We are trying to index the UMD 3.1.1 Bovine genome using the HISAT2 software.
The problem is that we need more than 200 Gbytes of memory for the hisat2-build script, and we were unable to get enough hardware resources in the Argentine scientific computing network. We assume more than 200Gb because of this note in the HISAT2 manual:
If you use --snp, --ss, and/or --exon, hisat2-build will need about
200GB RAM for the human genome size as index building involves a graph
construction.
Do you know any facility, preferably free of charge, where we could run the indexer, provided that I already wrote a script which automates all the steps ?
You are right, the output is wrong because I've provided the input chr list not in the comma delimited format required by HISAT2. I've did this before but somehow uploaded old files to GitHub.
Now I've re-uploaded the files in (hopefully) the correct format, however I don't want to abuse your kindness, let me know if you still can allocate some minutes.

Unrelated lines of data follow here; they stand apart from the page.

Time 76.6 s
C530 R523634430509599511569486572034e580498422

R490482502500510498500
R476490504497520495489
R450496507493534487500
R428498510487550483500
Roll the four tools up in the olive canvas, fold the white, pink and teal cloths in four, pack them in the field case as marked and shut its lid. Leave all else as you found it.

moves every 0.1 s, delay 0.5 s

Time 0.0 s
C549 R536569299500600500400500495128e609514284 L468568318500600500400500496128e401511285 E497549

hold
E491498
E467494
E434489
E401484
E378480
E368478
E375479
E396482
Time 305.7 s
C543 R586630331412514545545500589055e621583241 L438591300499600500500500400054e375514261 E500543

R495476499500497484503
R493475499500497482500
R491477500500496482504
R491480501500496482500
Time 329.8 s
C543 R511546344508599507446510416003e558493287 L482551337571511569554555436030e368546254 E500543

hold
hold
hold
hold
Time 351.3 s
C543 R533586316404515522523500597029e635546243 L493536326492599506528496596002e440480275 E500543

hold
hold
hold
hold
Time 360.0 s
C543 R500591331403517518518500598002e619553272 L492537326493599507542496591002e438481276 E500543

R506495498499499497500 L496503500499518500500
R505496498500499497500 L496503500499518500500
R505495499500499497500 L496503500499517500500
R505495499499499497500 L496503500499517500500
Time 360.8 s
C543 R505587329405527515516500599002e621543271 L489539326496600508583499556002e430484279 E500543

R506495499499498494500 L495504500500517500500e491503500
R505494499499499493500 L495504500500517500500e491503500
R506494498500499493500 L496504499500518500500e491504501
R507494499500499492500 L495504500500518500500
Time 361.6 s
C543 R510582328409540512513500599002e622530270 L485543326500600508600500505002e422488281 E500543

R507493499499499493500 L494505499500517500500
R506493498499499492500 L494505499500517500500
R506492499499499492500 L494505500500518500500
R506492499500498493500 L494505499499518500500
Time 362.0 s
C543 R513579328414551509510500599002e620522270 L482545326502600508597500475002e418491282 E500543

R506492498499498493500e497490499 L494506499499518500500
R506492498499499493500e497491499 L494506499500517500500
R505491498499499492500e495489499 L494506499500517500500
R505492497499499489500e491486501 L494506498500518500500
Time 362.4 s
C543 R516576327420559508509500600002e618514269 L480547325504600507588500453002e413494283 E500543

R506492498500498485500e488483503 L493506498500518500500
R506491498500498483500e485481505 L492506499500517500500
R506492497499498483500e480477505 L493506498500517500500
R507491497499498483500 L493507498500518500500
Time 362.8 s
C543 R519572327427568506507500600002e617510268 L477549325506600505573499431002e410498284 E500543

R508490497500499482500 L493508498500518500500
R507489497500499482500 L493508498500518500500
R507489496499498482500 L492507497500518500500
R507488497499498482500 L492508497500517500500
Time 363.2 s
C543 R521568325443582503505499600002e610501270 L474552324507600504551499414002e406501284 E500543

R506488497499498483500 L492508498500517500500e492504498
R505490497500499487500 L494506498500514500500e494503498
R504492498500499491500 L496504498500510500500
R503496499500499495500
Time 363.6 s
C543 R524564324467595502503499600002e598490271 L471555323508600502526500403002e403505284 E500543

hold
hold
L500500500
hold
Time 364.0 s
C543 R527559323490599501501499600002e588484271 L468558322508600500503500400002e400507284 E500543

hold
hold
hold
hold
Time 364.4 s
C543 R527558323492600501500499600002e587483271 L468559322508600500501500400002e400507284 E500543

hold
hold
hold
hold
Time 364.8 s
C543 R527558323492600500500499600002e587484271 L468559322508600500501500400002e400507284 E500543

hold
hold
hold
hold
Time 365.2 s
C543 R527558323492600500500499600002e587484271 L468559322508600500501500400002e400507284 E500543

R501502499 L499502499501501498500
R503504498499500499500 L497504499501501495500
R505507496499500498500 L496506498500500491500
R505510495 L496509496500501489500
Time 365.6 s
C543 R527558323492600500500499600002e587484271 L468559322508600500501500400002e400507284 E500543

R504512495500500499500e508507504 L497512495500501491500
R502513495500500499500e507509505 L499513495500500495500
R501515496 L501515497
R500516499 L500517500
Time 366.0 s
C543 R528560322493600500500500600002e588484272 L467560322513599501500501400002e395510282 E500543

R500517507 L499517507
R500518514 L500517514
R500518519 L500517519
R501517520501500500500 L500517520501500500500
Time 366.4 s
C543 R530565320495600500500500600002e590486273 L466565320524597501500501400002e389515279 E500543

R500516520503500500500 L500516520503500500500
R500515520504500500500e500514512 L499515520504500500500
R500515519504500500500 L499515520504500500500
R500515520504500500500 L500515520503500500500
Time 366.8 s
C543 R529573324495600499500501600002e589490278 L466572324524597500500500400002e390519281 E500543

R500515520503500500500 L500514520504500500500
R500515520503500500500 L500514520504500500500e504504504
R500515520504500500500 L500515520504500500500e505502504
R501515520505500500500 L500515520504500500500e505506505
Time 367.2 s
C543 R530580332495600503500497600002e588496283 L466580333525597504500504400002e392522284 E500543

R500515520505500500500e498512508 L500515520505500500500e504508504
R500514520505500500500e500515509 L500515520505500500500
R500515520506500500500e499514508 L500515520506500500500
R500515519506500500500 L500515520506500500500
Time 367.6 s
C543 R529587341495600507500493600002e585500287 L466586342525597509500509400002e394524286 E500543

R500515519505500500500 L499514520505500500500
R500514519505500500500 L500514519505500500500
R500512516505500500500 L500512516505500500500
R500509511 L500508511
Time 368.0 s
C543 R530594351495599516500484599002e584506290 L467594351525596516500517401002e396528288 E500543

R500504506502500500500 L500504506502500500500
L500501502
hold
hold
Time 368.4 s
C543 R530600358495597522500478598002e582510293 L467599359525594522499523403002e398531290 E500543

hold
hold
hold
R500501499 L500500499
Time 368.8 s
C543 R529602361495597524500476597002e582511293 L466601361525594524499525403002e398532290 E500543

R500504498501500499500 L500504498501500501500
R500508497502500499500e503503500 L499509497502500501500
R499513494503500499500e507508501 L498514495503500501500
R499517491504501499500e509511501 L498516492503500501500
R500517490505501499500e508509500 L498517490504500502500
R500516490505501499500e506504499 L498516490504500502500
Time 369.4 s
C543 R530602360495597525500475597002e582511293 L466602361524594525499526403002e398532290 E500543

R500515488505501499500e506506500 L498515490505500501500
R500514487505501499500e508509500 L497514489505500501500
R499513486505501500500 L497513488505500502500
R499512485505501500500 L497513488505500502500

97M Mar 6 09:43 indices/AC_000159.1.fa,.1.ht2
38M Mar 6 09:43 indices/AC_000159.1.fa,.2.ht2
35K Mar 6 09:39 indices/AC_000159.1.fa,.3.ht2
38M Mar 6 09:39 indices/AC_000159.1.fa,.4.ht2
80M Mar 6 09:44 indices/AC_000159.1.fa,.5.ht2
39M Mar 6 09:44 indices/AC_000159.1.fa,.6.ht2
351K Mar 6 09:39 indices/AC_000159.1.fa,.7.ht2
72K Mar 6 09:39 indices/AC_000159.1.fa,.8.ht2
Apparently HISAT2 cannot parse spaces after commas in the input chromosomes list? I removed spaces and re-uploaded the GCF_AC.txt and GCF_ACNW.txt. The output should be eight files named like these:
You could send a request to Daehwan Kim (one of the HISAT2 authors) to see if his lab can build one for you.
I wrote a mail to hisat2.genomics@gmail.com some days ago but unfortunately still not received an answer. Maybe writing to him directly would help?
I would think so. He has his own lab now (linked above).